ClearAll[f, a, Subscript]
Subscript[f, i_][x_] := Block[{a},
a /: Subscript[a, i] = 3 x;
Subscript[a, 1]
]


on the other hand I wouldn't actually recommend to use such subscripted variables, what you have seen is probably only one of several unexpected things that could happen.

Side Note:It probably should be mentioned that the definition for Subscript[f,i_][x_] is also not associated with f but with Subscript, which can be checked by evaluating SubValues[Subscript]. Unfortunately this can not be changed by using TagSet for f, since Mathematica here will complain about f being too deep in the left hand side expression. One possibility to change that is to reformulate the function definition to e.g.:

f /: Subscript[f, i_] = Function[x,
Block[{a},
a /: Subscript[a, i] = 3 x;
Subscript[a, 1]
]
]


which will behave the same as the original in most practical cases but of course is not exactly the same thing. You can use UpValues[f] to check that this rule is now really associated with f.

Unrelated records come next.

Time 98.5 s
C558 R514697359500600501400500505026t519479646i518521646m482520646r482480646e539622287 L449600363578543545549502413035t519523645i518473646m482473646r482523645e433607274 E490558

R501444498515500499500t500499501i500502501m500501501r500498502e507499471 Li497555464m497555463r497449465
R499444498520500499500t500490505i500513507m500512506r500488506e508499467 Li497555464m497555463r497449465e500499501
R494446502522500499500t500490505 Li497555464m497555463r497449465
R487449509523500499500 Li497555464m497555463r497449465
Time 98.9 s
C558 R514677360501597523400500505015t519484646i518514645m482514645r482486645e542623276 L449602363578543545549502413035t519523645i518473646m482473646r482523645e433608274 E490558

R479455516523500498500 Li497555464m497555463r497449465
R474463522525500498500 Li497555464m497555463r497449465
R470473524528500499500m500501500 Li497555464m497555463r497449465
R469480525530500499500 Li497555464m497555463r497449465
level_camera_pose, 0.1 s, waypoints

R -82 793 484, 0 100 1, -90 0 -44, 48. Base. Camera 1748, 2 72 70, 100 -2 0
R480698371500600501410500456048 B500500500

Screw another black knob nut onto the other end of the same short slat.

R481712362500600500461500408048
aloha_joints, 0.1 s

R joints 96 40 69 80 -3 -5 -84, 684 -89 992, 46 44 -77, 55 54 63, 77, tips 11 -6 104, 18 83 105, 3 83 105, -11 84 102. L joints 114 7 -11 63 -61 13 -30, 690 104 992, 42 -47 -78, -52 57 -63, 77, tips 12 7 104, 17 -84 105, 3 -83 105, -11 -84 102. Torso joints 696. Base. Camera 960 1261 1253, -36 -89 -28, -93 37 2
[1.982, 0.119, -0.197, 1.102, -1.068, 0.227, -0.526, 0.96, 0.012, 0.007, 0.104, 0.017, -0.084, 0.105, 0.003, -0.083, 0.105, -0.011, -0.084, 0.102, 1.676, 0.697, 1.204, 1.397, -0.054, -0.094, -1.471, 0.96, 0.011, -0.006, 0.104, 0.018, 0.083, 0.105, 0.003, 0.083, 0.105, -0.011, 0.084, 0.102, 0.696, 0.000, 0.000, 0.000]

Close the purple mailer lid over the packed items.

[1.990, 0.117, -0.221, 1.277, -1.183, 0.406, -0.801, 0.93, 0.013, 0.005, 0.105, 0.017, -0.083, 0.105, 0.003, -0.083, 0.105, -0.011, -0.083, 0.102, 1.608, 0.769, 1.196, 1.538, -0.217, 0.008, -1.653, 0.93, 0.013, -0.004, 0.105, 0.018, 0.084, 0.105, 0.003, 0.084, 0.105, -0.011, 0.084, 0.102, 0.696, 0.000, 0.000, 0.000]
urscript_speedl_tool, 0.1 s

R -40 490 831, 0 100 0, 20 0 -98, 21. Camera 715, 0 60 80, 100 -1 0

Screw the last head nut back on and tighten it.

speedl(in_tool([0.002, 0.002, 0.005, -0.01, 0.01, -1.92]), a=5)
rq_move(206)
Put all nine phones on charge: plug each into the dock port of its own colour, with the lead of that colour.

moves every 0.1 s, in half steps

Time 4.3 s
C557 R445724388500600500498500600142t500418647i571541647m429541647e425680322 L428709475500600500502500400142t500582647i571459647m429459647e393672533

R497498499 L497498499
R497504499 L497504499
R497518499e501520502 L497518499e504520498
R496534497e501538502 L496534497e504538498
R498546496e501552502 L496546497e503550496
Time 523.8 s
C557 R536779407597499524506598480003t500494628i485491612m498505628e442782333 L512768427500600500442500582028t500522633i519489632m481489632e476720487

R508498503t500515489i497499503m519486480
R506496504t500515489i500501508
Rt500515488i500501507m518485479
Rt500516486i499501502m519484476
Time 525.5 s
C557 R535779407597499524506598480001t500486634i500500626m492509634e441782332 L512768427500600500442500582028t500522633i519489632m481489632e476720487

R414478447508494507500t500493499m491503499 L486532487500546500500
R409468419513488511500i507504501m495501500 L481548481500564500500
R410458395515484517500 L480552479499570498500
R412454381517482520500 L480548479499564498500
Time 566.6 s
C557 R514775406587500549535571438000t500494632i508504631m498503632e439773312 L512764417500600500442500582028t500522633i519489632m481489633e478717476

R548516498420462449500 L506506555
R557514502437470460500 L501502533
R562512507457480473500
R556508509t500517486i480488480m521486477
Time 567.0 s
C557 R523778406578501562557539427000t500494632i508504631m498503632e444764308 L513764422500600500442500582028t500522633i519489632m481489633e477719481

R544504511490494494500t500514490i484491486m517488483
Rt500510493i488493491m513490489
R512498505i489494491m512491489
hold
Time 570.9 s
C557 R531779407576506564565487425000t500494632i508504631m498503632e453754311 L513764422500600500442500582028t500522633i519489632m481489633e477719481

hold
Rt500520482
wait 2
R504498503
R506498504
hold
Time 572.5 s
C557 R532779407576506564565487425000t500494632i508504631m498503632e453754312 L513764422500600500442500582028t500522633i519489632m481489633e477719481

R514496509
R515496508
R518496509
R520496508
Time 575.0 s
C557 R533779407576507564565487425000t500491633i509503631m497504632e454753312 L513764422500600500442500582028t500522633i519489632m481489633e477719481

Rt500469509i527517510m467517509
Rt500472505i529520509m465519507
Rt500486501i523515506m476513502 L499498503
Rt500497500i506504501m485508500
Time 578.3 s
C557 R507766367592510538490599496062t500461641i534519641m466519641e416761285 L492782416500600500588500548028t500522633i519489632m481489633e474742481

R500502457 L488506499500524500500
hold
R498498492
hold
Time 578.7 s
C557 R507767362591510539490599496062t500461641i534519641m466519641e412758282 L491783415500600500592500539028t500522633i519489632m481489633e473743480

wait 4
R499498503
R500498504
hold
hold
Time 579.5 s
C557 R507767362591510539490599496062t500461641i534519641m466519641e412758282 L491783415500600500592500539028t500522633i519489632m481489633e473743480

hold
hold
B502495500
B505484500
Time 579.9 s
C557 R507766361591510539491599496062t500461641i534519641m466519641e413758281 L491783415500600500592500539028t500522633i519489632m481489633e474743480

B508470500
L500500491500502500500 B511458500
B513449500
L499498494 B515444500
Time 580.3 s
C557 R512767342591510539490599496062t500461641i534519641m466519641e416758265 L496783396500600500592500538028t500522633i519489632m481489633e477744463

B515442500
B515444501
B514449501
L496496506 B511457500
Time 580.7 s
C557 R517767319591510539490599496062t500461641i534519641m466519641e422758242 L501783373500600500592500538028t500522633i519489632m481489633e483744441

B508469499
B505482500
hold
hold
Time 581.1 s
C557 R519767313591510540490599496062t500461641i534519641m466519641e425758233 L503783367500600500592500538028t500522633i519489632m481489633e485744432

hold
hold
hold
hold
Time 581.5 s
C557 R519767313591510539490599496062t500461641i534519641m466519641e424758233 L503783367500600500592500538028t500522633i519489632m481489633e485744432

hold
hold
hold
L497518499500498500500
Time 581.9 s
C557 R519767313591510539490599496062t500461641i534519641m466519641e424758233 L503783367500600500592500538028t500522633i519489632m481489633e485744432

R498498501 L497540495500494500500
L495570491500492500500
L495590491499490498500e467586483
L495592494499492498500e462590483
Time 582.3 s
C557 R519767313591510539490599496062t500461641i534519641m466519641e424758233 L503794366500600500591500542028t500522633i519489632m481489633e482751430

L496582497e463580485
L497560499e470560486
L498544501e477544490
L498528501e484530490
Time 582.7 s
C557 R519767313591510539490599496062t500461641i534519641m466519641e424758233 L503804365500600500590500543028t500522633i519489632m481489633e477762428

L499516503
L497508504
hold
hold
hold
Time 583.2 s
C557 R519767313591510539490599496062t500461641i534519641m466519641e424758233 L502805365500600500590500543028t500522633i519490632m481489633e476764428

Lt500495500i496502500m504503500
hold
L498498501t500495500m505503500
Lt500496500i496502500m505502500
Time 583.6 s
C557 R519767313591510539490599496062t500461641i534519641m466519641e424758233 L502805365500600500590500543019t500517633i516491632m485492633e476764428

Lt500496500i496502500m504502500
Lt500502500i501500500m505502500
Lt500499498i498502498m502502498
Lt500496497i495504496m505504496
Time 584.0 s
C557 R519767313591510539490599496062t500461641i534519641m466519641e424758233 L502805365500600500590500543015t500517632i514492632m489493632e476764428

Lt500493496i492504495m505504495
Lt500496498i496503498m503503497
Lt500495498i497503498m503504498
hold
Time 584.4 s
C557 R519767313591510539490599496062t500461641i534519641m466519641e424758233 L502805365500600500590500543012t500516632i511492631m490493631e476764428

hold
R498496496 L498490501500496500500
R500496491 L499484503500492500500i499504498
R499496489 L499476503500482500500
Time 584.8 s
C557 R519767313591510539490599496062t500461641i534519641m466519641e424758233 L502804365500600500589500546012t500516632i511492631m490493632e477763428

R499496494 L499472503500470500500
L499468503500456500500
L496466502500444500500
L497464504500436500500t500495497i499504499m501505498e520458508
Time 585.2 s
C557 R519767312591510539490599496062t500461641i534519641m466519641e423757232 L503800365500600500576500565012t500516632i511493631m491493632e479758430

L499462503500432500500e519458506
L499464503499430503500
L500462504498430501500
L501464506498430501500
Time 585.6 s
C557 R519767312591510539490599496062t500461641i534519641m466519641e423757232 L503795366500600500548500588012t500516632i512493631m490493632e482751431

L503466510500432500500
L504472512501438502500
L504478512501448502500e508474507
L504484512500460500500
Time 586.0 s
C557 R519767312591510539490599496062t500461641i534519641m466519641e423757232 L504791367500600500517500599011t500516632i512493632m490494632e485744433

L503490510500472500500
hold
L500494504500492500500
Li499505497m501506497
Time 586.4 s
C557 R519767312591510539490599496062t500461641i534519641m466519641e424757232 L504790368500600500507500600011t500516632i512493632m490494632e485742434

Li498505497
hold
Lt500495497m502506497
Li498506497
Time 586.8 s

Actually, DownValues[Subscript] does not show anything, however SubValues[Subscript] does. – rcollyer – 2012-04-05T16:39:12.400

I think that depends on whether one evaluates Subscript[f,1][2] or Subscript[f,1][2]=6, as discussed elswhere... – Albert Retey – 2012-04-05T16:54:53.673

Ah, I see. Then the answer needs to be clarified slightly, as there are no DownValues of Subscript associated with f (which is what I think you're answer implies) only SubValues, but there DownValues associated with a. – rcollyer – 2012-04-05T17:06:16.530

1@rcollyer: I just added some additional remarks about downvalues, upvalues and subvalues. Hope this is now somewhat clearer. – Albert Retey – 2012-04-06T13:26:52.943

5

I think you want to use Module[] instead of Block[]

Subscript[f, i_][x_] := Module[{a}, Subscript[a, i] = 3 x; Subscript[a, 1]]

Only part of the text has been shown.